SPRING_DATASOURCE_URL=jdbc:postgresql://localhost:5432/cosign
SPRING_DATASOURCE_USERNAME=cosign_user
SPRING_DATASOURCE_PASSWORD=secure_password
APP_JWT_SECRET=your-256-bit-secret-key-here
APP_JWT_EXPIRE=86400000
APP_ENCRYPTION_SECRET=16-char-secret!
APP_JWT_EXPIRE is in milliseconds (86400000 = 24 hours). APP_ENCRYPTION_SECRET must be exactly 16 characters for AES.

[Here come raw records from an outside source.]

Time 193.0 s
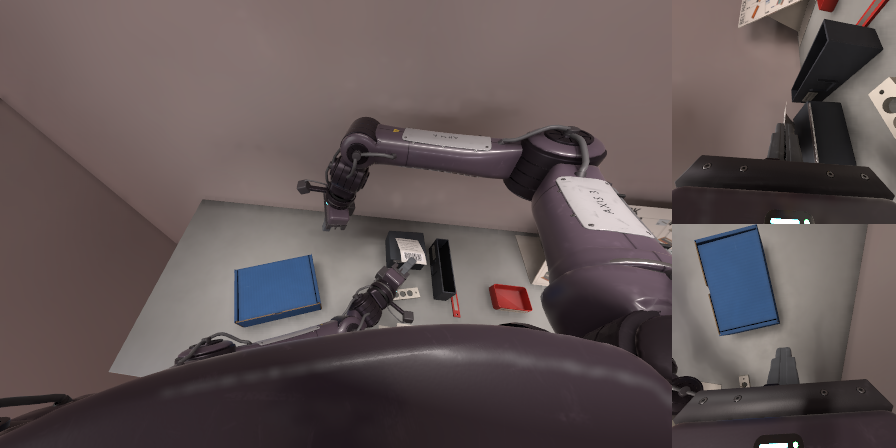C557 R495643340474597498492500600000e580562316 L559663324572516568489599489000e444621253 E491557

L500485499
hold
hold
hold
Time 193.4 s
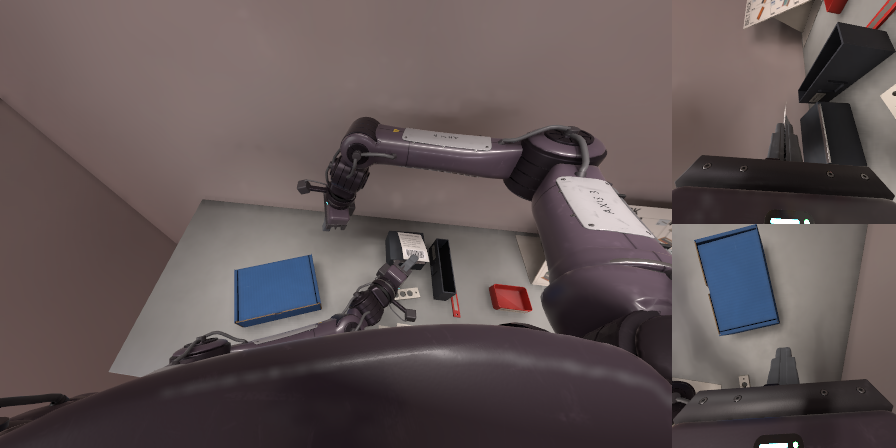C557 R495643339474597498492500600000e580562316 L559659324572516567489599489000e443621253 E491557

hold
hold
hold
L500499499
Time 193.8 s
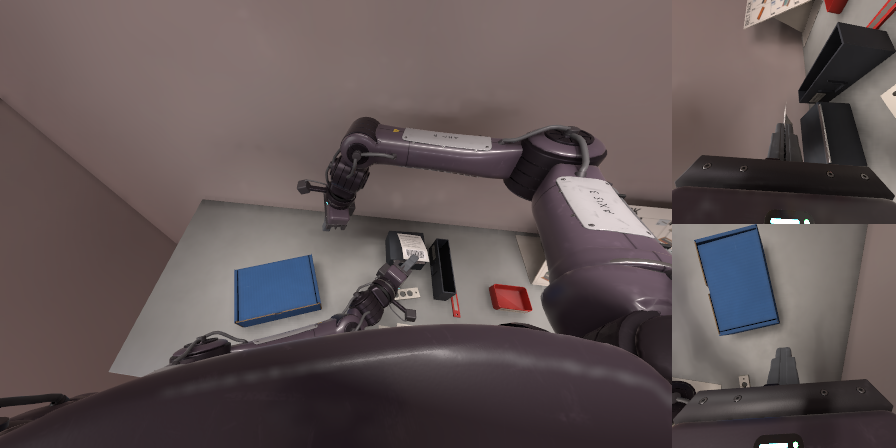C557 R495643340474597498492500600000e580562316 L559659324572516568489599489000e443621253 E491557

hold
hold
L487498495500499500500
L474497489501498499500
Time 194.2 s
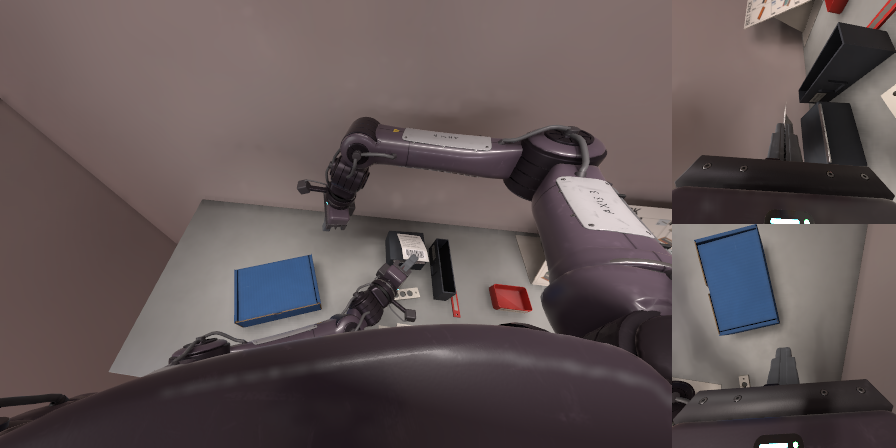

APP_FRONTEND_URL=https://cosign-nwwl.onrender.com
RESEND_API_KEY=re_xxxxx
AWS_ACCESS_KEY_ID=AKIAIOSFODNN7EXAMPLE
AWS_SECRET_ACCESS_KEY=wJalrXUtnFEMI/...
AWS_REGION=us-east-1
AWS_S3_BUCKET=cosign-uploads
APP_FRONTEND_URL is used in email links. The AWS credentials need S3 read/write permissions on the specified bucket.
This project is available under the MIT License. See the LICENSE file for details.